The component firms have tailored their supply networks to meet their customers' needs by tactically guiding order-to-fulfillment processes by forecasted demand, but driving production with actual orders. Final product production can be commenced less than two weeks before delivery to their OEM customers. It is determined by the need to replenish their OEM's raw material inventories and co-ordinate with product launches. The final kitting for local markets' retail packaging can be just days before it arrives at the stores, and for both segments, market pull drives production.

In practice, relatively few base substrates need to be made months in advance of the final product delivery and these are produced on the basis of expected 3 to 6 month demand requirements. At this stage of production, the inventory value and the risk of product obsolescence are relatively low.

The synthesis of forecast-based tactical planning with demand-driven manufacturing execution enables these firms to achieve the economies of world scale facilities and the nimbleness of custom manufacturing.

Demand-Driven Pharmaceutical Manufacturing

Similar to the base substrates, the production of long lead time APIs should be guided by the aggregation of global API demand. As a rule of thumb, if the production time for an API takes longer than 60 days, its production timing and quantities should be driven by the aggregated tactical demand plan. However, the Lean pull process, when augmented with predictive analytics, can create a highly responsive and efficient market-focused pharmaceutical supply chain.

The operational excellence discipline can provide the framework for the transformation to demand-driven manufacturing. Analyzing the entire end-to-end manufacturing life cycle with Lean methodologies will identify process "sleep" time (when intermediate products wait for further processing). The processes that create this sleep time need to be modified in order to compress the entire end-to-end throughput time. Novartis has been able to cut end-to-end throughput time by over 60% and sees the opportunity to reduce it by 90% for certain products[i].

Once the Lean analysis has identified production activities that can be performed within 45 days of final delivery (e.g. formulation, dosage, packaging, labeling, etc.), the enabling process for co-coordinating these activities should be redesigned using the demand-driven (Lean pull) model. Advances in predictive analytics for interpreting incoming demand signals, makes this approach eminently feasible for complex manufacturing operations.

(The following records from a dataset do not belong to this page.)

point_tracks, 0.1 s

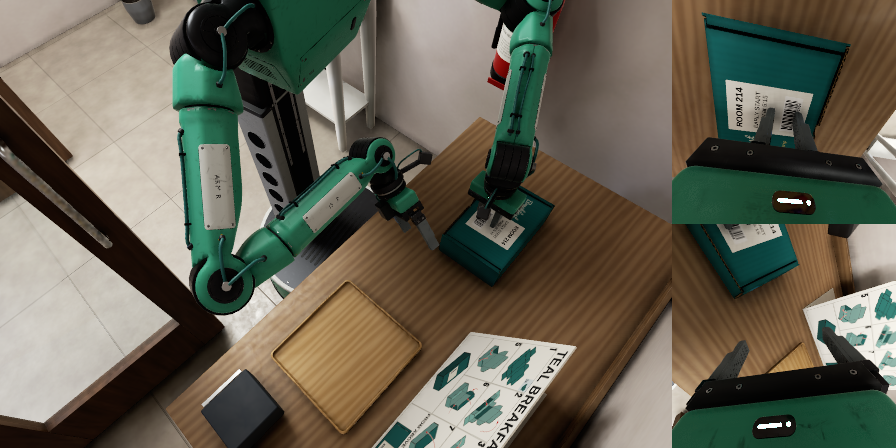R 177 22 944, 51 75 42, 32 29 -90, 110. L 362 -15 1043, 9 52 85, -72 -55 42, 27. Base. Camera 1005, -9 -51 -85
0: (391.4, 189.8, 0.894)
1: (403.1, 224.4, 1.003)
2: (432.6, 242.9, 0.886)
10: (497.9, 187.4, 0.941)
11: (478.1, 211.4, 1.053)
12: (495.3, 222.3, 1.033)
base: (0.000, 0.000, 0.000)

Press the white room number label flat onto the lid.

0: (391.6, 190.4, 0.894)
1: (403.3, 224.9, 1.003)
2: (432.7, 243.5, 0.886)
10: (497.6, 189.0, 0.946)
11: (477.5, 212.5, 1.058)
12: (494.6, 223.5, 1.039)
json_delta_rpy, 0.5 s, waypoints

Finally, limit the operational use of demand forecasts so that they guide the production or procurement of long lead time APIs and the determination of capacity requirements by using demand-driven (Lean pull) for manufacturing execution.

Benefits of Demand-Driven Manufacturing

Lean based order-to-fulfillment processes are much more responsive to market needs than forecast-based approaches, with inherently shorter manufacturing throughput times. LEAN based processes' faster time to market improves both competitive market position and service level performance with less inventory. Holding fewer inventories as finished product reduces product exposure risk and is also reflective of a more efficient process.

For firms with strategic emphasis on the rapidly growing emerging markets, demand-driven manufacturing provides the means to operate a synergistic country market - global operations model based on true market demand in each country. Country specific inventory deployment that is kept in constant alignment with shifting demand is especially valuable in rapidly growing markets. Furthermore, organizational emphasis can shift from short term operational planning to greater collaboration with key participants in each market.

Footnote:

[i] "Thought Leader", Next Generation Pharmaceutical, GDS International, Q3 2009, pg 144-6.